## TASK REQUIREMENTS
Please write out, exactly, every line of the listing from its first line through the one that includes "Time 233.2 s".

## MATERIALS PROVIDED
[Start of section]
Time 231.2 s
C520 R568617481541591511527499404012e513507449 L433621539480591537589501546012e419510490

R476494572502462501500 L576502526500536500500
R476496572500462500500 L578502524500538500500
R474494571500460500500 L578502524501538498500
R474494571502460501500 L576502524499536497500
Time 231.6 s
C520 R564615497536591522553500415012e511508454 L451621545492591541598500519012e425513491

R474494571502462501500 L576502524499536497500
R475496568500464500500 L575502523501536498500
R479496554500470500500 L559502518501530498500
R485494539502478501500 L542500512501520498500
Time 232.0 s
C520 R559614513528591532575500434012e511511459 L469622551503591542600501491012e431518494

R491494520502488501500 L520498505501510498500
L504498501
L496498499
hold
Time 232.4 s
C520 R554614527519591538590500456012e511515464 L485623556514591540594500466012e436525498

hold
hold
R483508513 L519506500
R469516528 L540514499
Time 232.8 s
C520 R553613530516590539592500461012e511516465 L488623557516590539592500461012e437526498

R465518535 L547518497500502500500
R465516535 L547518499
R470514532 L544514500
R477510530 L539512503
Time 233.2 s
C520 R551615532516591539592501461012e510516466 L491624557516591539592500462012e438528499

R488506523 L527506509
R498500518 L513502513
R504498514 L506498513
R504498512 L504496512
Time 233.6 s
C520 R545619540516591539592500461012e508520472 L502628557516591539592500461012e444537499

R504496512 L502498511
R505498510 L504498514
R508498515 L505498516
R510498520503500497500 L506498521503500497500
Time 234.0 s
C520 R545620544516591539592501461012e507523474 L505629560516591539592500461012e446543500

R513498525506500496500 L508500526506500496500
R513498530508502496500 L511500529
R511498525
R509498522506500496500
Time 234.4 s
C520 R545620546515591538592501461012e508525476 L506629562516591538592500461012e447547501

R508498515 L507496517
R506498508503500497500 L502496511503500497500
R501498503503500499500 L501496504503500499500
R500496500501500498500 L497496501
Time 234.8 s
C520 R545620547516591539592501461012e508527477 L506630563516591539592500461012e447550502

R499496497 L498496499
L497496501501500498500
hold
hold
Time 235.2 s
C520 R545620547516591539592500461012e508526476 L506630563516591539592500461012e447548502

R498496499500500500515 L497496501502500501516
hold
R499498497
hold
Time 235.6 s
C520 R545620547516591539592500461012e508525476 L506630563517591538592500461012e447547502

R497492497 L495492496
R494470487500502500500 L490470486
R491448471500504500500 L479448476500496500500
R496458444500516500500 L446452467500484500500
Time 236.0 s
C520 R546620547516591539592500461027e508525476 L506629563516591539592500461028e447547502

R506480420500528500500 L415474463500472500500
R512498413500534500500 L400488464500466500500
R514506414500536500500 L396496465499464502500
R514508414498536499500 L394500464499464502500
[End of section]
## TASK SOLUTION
Time 231.2 s
C520 R568617481541591511527499404012e513507449 L433621539480591537589501546012e419510490

R476494572502462501500 L576502526500536500500
R476496572500462500500 L578502524500538500500
R474494571500460500500 L578502524501538498500
R474494571502460501500 L576502524499536497500
Time 231.6 s
C520 R564615497536591522553500415012e511508454 L451621545492591541598500519012e425513491

R474494571502462501500 L576502524499536497500
R475496568500464500500 L575502523501536498500
R479496554500470500500 L559502518501530498500
R485494539502478501500 L542500512501520498500
Time 232.0 s
C520 R559614513528591532575500434012e511511459 L469622551503591542600501491012e431518494

R491494520502488501500 L520498505501510498500
L504498501
L496498499
hold
Time 232.4 s
C520 R554614527519591538590500456012e511515464 L485623556514591540594500466012e436525498

hold
hold
R483508513 L519506500
R469516528 L540514499
Time 232.8 s
C520 R553613530516590539592500461012e511516465 L488623557516590539592500461012e437526498

R465518535 L547518497500502500500
R465516535 L547518499
R470514532 L544514500
R477510530 L539512503
Time 233.2 s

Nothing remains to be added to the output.